One can believe that maybe PNAC sincerely believes its
rhetoric -- that instituting U.S.-style "free-markets" and
"democratically-elected" governments in Iraq and the other authoritarian-run
countries of the Islamic Middle East will be good both for the citizens of
that region and for American interests as well -- but even if that is true,
it's clear that these incompetents are not operating in the world of Middle
Eastern realities.
These are armchair theoreticians -- most of whom made sure not to serve in
the military in Vietnam -- who truly believed, for example, that the Iraqis
would welcome the invading U.S. forces with bouquets of flowers and kisses
when they "liberated" their country from the horribleness of Saddam
Hussein's reign. The Iraqis, by and large, were happy to be freed of
Saddam's terror, but, as it stands now, the U.S. military forces are more
likely to be engulfed in a political/religious quagmire for years there, as
so many of the majority Shia population just want the occupying soldiers to
leave.
And yet PNAC theorists continue to believe that remaking the political
structure of the Middle East -- by force if necessary, although they hope
the example of what the U.S. did to Iraq will make war unnecessary -- will
be fairly easy.
These are men of big ideas, but who don't really think. They certainly don't
think through what takes place in the real world, when the genies of war and
religious righteousness are let out of the bottle. For example, as New York
Times columnist Tom Friedman recently put it, the U.S. had no Plan B for
Iraq. They did great with Plan A, the war, but when the Saddam government
collapsed, and with it law and order, and much of the population remained
sullen and resentful towards the U.S., they had no prepared way of dealing
with it. An embarrassing three weeks went by, with no progress, finally
leading the Bush Administration to force out its initial administrators and
to put in another team to have a go at it.

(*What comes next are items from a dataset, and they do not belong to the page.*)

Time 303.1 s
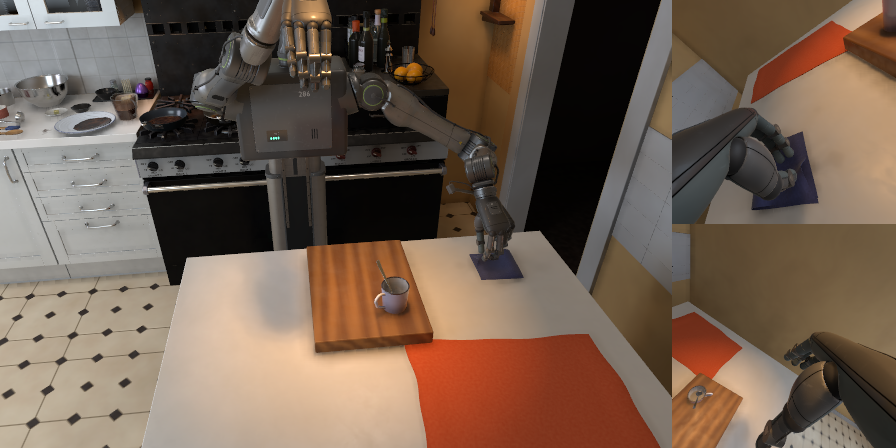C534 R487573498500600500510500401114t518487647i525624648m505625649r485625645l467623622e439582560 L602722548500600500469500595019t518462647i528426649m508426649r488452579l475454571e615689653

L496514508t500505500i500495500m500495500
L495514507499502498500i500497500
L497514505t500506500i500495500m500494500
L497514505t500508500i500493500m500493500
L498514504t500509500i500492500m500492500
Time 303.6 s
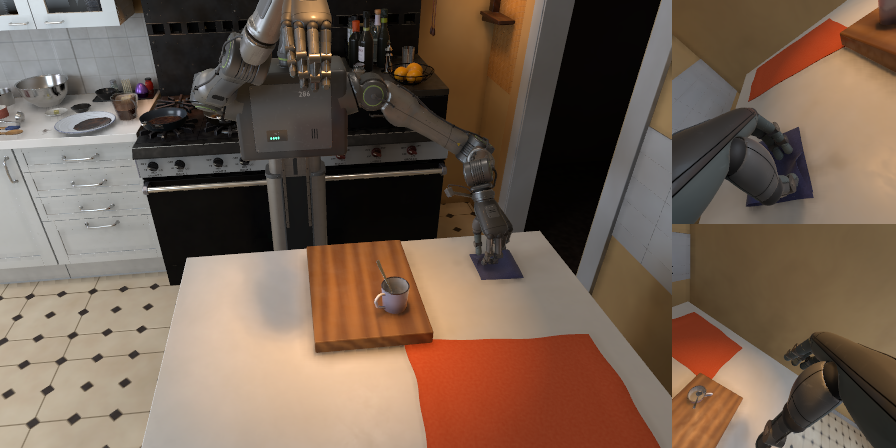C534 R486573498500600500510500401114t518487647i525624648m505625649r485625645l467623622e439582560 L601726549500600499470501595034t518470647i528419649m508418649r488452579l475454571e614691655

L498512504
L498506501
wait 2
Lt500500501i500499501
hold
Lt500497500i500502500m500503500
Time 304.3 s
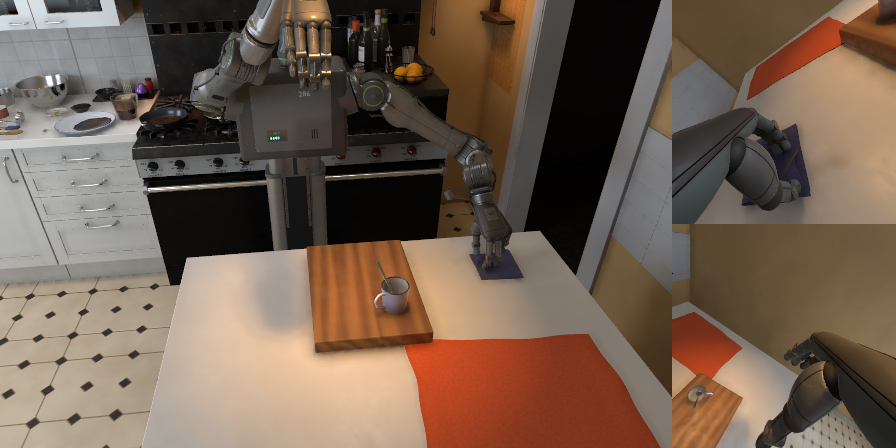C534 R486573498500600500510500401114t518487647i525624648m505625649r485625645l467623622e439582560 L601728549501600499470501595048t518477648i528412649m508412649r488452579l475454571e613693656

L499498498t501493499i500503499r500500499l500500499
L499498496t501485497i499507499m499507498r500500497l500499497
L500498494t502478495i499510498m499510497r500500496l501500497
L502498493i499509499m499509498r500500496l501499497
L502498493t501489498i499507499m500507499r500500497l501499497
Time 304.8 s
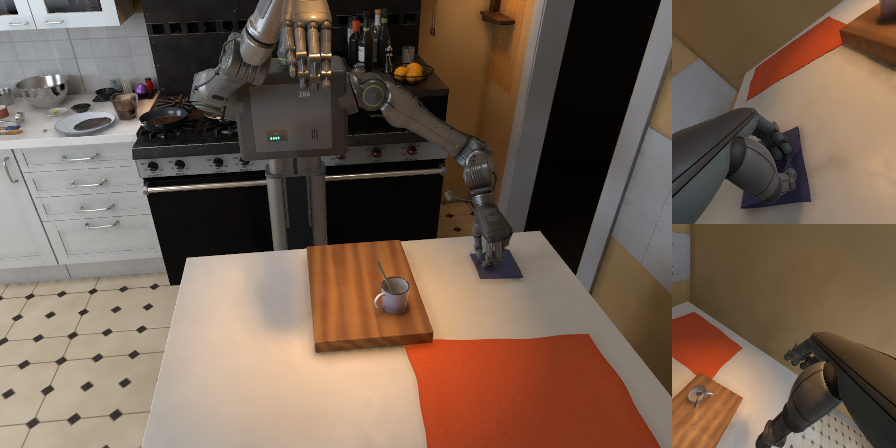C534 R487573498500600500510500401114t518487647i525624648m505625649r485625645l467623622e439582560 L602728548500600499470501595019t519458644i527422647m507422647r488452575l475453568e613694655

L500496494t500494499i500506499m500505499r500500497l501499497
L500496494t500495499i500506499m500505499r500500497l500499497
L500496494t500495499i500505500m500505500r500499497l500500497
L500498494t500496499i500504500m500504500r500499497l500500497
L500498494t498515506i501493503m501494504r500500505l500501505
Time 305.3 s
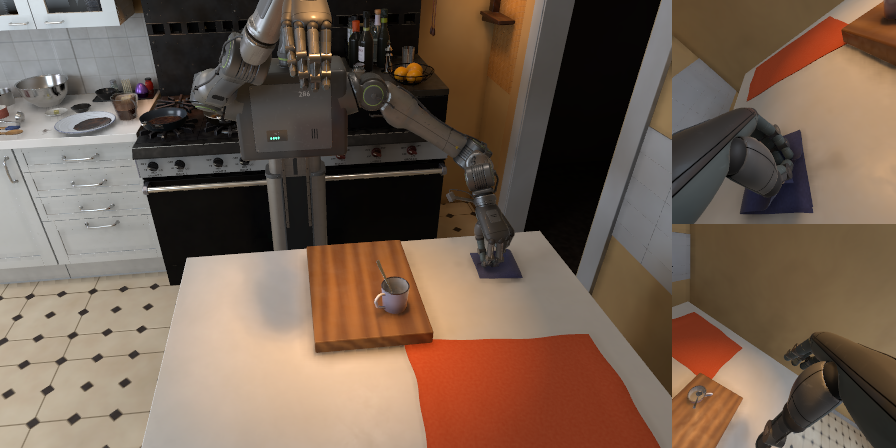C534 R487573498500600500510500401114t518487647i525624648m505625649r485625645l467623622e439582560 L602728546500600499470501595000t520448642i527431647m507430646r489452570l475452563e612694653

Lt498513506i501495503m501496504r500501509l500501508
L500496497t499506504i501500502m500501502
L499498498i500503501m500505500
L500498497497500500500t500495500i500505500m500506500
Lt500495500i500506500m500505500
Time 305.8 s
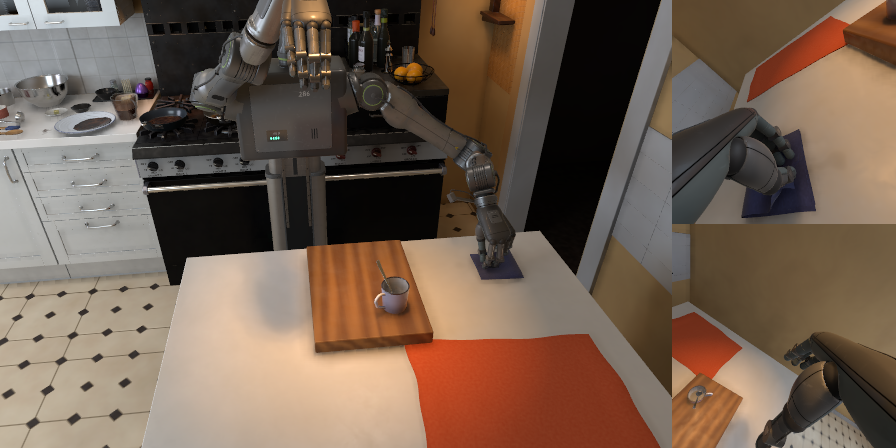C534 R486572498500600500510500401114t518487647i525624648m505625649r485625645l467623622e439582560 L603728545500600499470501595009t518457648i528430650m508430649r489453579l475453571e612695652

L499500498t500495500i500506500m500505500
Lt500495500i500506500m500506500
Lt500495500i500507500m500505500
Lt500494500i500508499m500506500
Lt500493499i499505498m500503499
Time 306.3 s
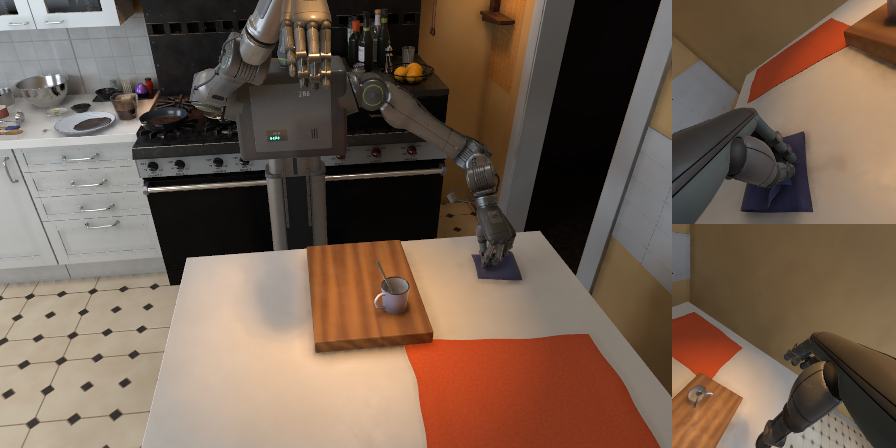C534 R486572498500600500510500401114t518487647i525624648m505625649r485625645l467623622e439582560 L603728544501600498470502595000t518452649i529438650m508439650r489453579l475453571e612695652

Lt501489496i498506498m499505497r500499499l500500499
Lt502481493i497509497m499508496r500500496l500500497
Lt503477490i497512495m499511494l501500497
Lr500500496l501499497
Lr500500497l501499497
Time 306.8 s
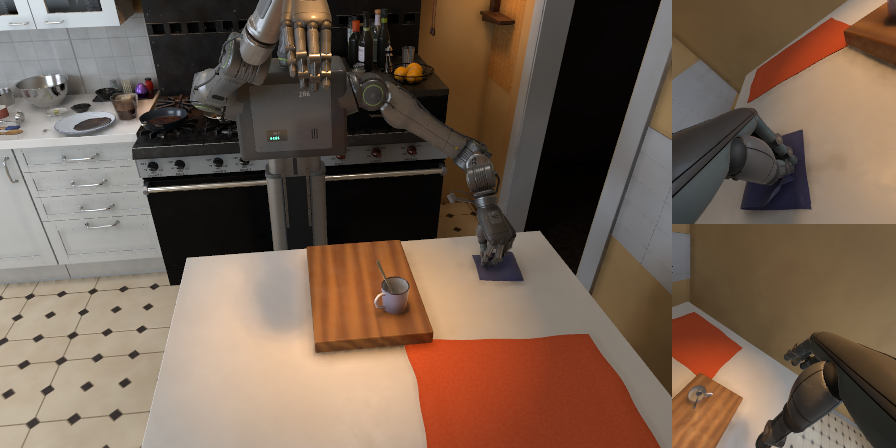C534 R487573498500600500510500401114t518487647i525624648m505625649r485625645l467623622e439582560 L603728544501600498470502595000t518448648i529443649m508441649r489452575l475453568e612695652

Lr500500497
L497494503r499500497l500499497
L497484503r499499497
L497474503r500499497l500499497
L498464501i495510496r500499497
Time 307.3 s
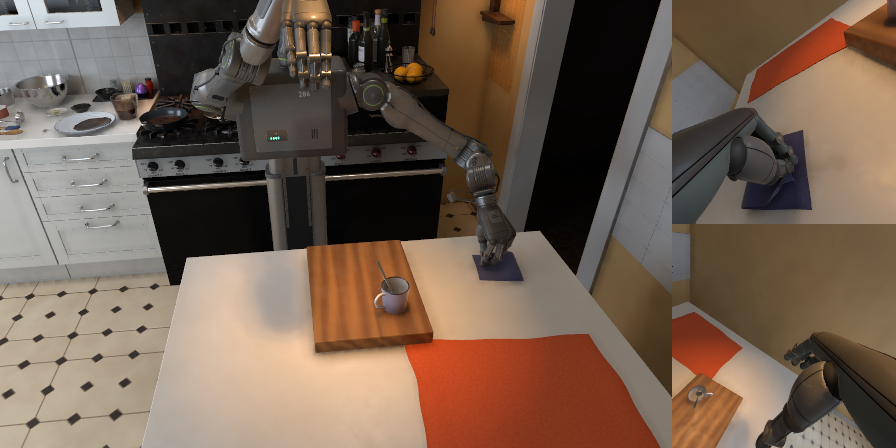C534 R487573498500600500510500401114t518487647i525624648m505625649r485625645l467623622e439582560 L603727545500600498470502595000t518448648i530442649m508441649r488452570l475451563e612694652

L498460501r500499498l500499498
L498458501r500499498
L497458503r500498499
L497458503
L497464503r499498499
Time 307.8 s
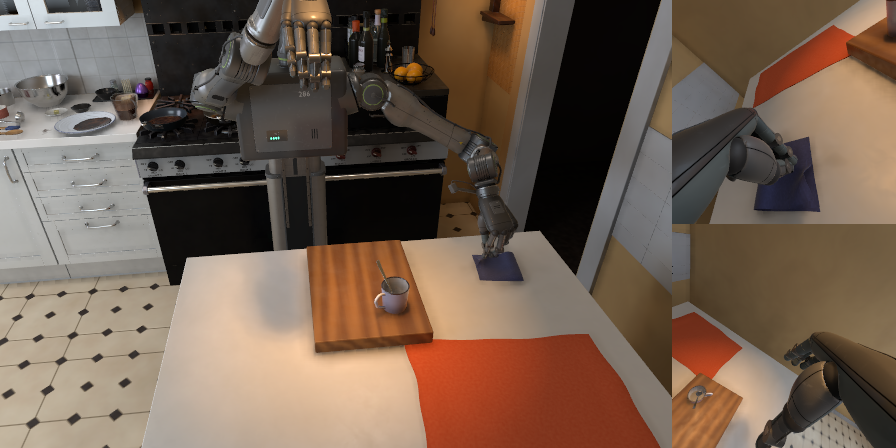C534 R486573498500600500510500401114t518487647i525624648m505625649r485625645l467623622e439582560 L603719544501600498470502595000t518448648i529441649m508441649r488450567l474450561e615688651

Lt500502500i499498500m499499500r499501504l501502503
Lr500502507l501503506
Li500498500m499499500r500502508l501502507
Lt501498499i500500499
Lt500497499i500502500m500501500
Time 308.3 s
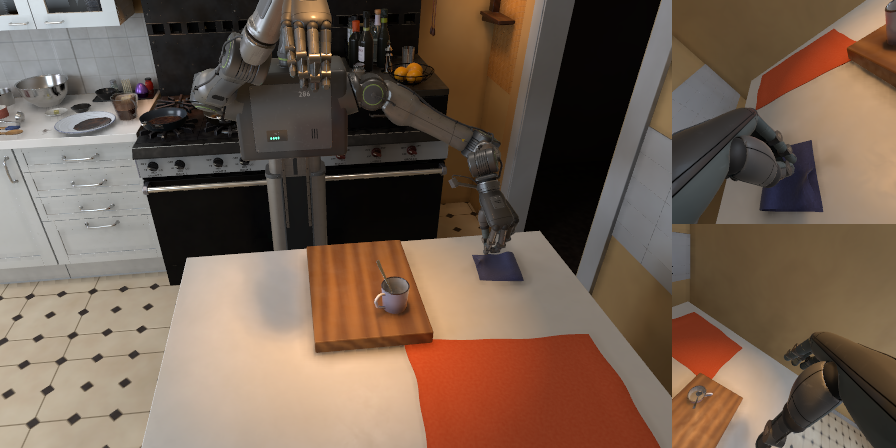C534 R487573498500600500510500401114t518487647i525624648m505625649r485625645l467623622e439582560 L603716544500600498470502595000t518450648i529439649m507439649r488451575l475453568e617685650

No, friends, the PNAC boys are dangerous ideologues playing with matches,
and the U.S. is going to get burned even more in years to come, unless their
hold on power is broken. The only way to accomplish this, given the present
circumstances, is to defeat their boss at the polls in 2004, thus breaking
the HardRight momentum that has done, and is doing, such great damage to our
reputation abroad and to our country internally, especially to our
Constitution and economy.
We don't need an emperor, we don't need huge tax cuts for the wealthy when
the economy is tanking, we don't need more "pre-emptive" wars, we don't need
more shredding of constitutional due process. Instead, we need leaders with
big ideas who are capable of creative thinking. We need peace and justice in
the Middle East (to help alter the chemistry of the soil in which terrorism
grows), we need jobs and economic growth at home, and we need authentic and
effective "homeland security" consistent with our civil liberties. In short,
we need a new Administration, which means that we need to get to serious
work to make all this change happen. Organize!, organize!, organize!